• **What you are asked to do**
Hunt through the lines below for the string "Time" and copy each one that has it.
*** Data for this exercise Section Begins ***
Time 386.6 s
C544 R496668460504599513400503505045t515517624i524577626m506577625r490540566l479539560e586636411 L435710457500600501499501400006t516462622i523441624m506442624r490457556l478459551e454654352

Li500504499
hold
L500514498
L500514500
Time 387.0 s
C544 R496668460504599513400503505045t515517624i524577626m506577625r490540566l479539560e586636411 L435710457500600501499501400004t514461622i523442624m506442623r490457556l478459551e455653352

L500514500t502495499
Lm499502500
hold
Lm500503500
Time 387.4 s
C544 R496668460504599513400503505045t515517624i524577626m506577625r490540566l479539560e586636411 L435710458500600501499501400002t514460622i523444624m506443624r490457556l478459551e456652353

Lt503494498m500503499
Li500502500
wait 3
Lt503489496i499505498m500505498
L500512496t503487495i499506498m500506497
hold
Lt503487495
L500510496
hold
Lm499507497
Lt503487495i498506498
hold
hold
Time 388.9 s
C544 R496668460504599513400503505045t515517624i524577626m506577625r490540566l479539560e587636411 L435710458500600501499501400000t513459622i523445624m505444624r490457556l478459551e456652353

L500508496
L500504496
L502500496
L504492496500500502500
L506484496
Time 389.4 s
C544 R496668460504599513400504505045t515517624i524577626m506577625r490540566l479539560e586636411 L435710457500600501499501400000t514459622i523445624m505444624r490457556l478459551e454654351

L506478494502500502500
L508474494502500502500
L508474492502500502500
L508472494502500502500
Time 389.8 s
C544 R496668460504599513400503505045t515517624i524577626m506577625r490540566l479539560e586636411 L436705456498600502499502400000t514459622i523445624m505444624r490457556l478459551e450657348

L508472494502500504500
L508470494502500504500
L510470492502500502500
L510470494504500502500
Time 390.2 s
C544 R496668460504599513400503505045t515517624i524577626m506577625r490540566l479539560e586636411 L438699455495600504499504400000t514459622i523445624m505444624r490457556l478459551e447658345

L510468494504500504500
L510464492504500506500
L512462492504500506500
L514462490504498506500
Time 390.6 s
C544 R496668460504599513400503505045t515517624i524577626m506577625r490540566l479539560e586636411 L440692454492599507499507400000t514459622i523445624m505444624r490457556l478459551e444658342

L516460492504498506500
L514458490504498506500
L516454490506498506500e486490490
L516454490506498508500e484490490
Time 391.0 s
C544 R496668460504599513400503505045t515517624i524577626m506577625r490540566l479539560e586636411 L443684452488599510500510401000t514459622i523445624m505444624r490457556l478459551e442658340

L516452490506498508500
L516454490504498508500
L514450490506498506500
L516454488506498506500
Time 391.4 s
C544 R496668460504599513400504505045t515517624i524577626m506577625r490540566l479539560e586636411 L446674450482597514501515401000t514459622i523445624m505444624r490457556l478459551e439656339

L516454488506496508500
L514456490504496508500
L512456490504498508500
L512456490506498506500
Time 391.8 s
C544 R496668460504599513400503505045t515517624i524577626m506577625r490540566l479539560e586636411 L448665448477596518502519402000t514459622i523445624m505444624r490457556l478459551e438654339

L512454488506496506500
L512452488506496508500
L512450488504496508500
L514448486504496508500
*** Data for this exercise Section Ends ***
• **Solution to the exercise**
Time 386.6 s
Time 387.0 s
Time 387.4 s
Time 388.9 s
Time 389.4 s
Time 389.8 s
Time 390.2 s
Time 390.6 s
Time 391.0 s
Time 391.4 s
Time 391.8 s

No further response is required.